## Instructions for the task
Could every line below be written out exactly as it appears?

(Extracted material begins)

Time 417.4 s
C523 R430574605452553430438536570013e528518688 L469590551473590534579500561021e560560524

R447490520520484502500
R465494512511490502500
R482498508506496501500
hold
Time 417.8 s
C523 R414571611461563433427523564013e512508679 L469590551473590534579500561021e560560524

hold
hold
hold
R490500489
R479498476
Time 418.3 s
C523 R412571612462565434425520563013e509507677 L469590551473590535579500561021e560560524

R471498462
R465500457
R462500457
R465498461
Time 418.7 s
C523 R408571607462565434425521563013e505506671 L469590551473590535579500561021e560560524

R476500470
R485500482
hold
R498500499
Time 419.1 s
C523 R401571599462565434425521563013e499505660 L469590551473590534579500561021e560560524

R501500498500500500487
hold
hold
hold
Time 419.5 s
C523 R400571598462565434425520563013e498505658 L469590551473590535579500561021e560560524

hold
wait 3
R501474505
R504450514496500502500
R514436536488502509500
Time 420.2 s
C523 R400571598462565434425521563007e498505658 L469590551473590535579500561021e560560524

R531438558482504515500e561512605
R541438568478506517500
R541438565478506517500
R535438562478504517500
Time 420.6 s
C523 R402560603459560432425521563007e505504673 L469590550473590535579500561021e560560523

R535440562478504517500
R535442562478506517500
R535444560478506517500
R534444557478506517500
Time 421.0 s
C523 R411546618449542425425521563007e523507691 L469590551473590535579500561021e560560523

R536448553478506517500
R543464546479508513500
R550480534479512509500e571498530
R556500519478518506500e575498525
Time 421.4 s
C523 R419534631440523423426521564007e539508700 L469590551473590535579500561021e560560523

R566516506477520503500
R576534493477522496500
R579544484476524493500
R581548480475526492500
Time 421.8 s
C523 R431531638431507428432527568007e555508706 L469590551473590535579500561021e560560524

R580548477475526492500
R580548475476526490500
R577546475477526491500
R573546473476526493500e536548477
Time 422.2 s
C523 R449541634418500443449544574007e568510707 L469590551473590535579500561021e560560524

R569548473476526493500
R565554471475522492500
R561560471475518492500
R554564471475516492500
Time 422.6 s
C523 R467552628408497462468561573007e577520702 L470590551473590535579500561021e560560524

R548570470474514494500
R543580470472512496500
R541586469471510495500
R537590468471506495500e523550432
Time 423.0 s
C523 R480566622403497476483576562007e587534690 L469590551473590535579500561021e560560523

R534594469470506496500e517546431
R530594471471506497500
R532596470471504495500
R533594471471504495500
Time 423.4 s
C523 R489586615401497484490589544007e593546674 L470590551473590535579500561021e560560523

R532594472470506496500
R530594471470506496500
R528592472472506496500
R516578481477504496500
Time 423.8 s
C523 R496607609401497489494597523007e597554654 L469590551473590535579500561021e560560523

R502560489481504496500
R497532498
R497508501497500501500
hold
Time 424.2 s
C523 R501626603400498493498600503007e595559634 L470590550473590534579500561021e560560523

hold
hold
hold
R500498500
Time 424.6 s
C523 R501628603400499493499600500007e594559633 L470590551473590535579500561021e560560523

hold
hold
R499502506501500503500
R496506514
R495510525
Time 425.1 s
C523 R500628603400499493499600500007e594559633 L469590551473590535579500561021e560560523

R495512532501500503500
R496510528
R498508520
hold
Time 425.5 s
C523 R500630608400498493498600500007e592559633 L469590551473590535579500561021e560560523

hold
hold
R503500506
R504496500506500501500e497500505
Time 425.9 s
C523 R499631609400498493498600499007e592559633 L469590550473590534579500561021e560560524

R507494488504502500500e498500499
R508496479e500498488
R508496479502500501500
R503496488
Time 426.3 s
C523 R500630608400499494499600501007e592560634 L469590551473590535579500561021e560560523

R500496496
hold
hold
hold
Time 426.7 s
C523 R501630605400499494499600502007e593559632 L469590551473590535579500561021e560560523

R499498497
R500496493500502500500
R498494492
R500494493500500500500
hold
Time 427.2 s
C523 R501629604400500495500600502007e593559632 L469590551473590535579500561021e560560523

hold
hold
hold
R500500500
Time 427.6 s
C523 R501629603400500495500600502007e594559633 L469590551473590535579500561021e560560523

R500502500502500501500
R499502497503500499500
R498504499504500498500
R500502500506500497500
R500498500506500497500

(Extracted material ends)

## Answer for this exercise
Time 417.4 s
C523 R430574605452553430438536570013e528518688 L469590551473590534579500561021e560560524

R447490520520484502500
R465494512511490502500
R482498508506496501500
hold
Time 417.8 s
C523 R414571611461563433427523564013e512508679 L469590551473590534579500561021e560560524

hold
hold
hold
R490500489
R479498476
Time 418.3 s
C523 R412571612462565434425520563013e509507677 L469590551473590535579500561021e560560524

R471498462
R465500457
R462500457
R465498461
Time 418.7 s
C523 R408571607462565434425521563013e505506671 L469590551473590535579500561021e560560524

R476500470
R485500482
hold
R498500499
Time 419.1 s
C523 R401571599462565434425521563013e499505660 L469590551473590534579500561021e560560524

R501500498500500500487
hold
hold
hold
Time 419.5 s
C523 R400571598462565434425520563013e498505658 L469590551473590535579500561021e560560524

hold
wait 3
R501474505
R504450514496500502500
R514436536488502509500
Time 420.2 s
C523 R400571598462565434425521563007e498505658 L469590551473590535579500561021e560560524

R531438558482504515500e561512605
R541438568478506517500
R541438565478506517500
R535438562478504517500
Time 420.6 s
C523 R402560603459560432425521563007e505504673 L469590550473590535579500561021e560560523

R535440562478504517500
R535442562478506517500
R535444560478506517500
R534444557478506517500
Time 421.0 s
C523 R411546618449542425425521563007e523507691 L469590551473590535579500561021e560560523

R536448553478506517500
R543464546479508513500
R550480534479512509500e571498530
R556500519478518506500e575498525
Time 421.4 s
C523 R419534631440523423426521564007e539508700 L469590551473590535579500561021e560560523

R566516506477520503500
R576534493477522496500
R579544484476524493500
R581548480475526492500
Time 421.8 s
C523 R431531638431507428432527568007e555508706 L469590551473590535579500561021e560560524

R580548477475526492500
R580548475476526490500
R577546475477526491500
R573546473476526493500e536548477
Time 422.2 s
C523 R449541634418500443449544574007e568510707 L469590551473590535579500561021e560560524

R569548473476526493500
R565554471475522492500
R561560471475518492500
R554564471475516492500
Time 422.6 s
C523 R467552628408497462468561573007e577520702 L470590551473590535579500561021e560560524

R548570470474514494500
R543580470472512496500
R541586469471510495500
R537590468471506495500e523550432
Time 423.0 s
C523 R480566622403497476483576562007e587534690 L469590551473590535579500561021e560560523

R534594469470506496500e517546431
R530594471471506497500
R532596470471504495500
R533594471471504495500
Time 423.4 s
C523 R489586615401497484490589544007e593546674 L470590551473590535579500561021e560560523

R532594472470506496500
R530594471470506496500
R528592472472506496500
R516578481477504496500
Time 423.8 s
C523 R496607609401497489494597523007e597554654 L469590551473590535579500561021e560560523

R502560489481504496500
R497532498
R497508501497500501500
hold
Time 424.2 s
C523 R501626603400498493498600503007e595559634 L470590550473590534579500561021e560560523

hold
hold
hold
R500498500
Time 424.6 s
C523 R501628603400499493499600500007e594559633 L470590551473590535579500561021e560560523

hold
hold
R499502506501500503500
R496506514
R495510525
Time 425.1 s
C523 R500628603400499493499600500007e594559633 L469590551473590535579500561021e560560523

R495512532501500503500
R496510528
R498508520
hold
Time 425.5 s
C523 R500630608400498493498600500007e592559633 L469590551473590535579500561021e560560523

hold
hold
R503500506
R504496500506500501500e497500505
Time 425.9 s
C523 R499631609400498493498600499007e592559633 L469590550473590534579500561021e560560524

R507494488504502500500e498500499
R508496479e500498488
R508496479502500501500
R503496488
Time 426.3 s
C523 R500630608400499494499600501007e592560634 L469590551473590535579500561021e560560523

R500496496
hold
hold
hold
Time 426.7 s
C523 R501630605400499494499600502007e593559632 L469590551473590535579500561021e560560523

R499498497
R500496493500502500500
R498494492
R500494493500500500500
hold
Time 427.2 s
C523 R501629604400500495500600502007e593559632 L469590551473590535579500561021e560560523

hold
hold
hold
R500500500
Time 427.6 s
C523 R501629603400500495500600502007e594559633 L469590551473590535579500561021e560560523

R500502500502500501500
R499502497503500499500
R498504499504500498500
R500502500506500497500
R500498500506500497500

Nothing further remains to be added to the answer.